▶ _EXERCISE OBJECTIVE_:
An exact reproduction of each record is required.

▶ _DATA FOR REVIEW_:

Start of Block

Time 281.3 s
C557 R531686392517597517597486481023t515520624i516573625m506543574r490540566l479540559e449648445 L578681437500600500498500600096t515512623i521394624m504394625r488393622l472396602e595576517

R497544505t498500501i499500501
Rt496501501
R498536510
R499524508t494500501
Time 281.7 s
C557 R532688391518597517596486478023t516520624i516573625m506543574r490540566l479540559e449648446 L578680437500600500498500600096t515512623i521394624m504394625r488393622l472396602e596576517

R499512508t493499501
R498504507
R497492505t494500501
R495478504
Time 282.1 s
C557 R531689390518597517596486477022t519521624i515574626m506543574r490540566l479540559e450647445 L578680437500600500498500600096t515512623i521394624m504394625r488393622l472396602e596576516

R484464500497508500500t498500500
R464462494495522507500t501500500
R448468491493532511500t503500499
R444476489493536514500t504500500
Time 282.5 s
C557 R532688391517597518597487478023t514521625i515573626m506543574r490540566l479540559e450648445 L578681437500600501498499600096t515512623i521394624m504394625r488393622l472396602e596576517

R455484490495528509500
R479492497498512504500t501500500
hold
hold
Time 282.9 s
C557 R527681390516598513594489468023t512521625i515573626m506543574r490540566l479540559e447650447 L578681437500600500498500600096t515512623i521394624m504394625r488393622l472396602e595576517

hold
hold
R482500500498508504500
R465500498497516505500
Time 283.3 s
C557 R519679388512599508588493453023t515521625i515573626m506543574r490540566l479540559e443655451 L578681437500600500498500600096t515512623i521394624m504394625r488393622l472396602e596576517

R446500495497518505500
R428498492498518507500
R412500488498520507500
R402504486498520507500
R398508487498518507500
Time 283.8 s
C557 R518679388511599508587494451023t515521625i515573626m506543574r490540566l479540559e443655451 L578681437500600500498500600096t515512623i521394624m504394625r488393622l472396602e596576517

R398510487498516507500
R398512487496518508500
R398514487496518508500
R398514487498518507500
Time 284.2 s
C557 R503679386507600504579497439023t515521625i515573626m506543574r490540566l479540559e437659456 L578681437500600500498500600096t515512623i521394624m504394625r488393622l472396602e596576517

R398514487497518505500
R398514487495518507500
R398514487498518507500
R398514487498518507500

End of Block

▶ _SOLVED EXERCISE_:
Time 281.3 s
C557 R531686392517597517597486481023t515520624i516573625m506543574r490540566l479540559e449648445 L578681437500600500498500600096t515512623i521394624m504394625r488393622l472396602e595576517

R497544505t498500501i499500501
Rt496501501
R498536510
R499524508t494500501
Time 281.7 s
C557 R532688391518597517596486478023t516520624i516573625m506543574r490540566l479540559e449648446 L578680437500600500498500600096t515512623i521394624m504394625r488393622l472396602e596576517

R499512508t493499501
R498504507
R497492505t494500501
R495478504
Time 282.1 s
C557 R531689390518597517596486477022t519521624i515574626m506543574r490540566l479540559e450647445 L578680437500600500498500600096t515512623i521394624m504394625r488393622l472396602e596576516

R484464500497508500500t498500500
R464462494495522507500t501500500
R448468491493532511500t503500499
R444476489493536514500t504500500
Time 282.5 s
C557 R532688391517597518597487478023t514521625i515573626m506543574r490540566l479540559e450648445 L578681437500600501498499600096t515512623i521394624m504394625r488393622l472396602e596576517

R455484490495528509500
R479492497498512504500t501500500
hold
hold
Time 282.9 s
C557 R527681390516598513594489468023t512521625i515573626m506543574r490540566l479540559e447650447 L578681437500600500498500600096t515512623i521394624m504394625r488393622l472396602e595576517

hold
hold
R482500500498508504500
R465500498497516505500
Time 283.3 s
C557 R519679388512599508588493453023t515521625i515573626m506543574r490540566l479540559e443655451 L578681437500600500498500600096t515512623i521394624m504394625r488393622l472396602e596576517

R446500495497518505500
R428498492498518507500
R412500488498520507500
R402504486498520507500
R398508487498518507500
Time 283.8 s
C557 R518679388511599508587494451023t515521625i515573626m506543574r490540566l479540559e443655451 L578681437500600500498500600096t515512623i521394624m504394625r488393622l472396602e596576517

R398510487498516507500
R398512487496518508500
R398514487496518508500
R398514487498518507500
Time 284.2 s
C557 R503679386507600504579497439023t515521625i515573626m506543574r490540566l479540559e437659456 L578681437500600500498500600096t515512623i521394624m504394625r488393622l472396602e596576517

R398514487497518505500
R398514487495518507500
R398514487498518507500
R398514487498518507500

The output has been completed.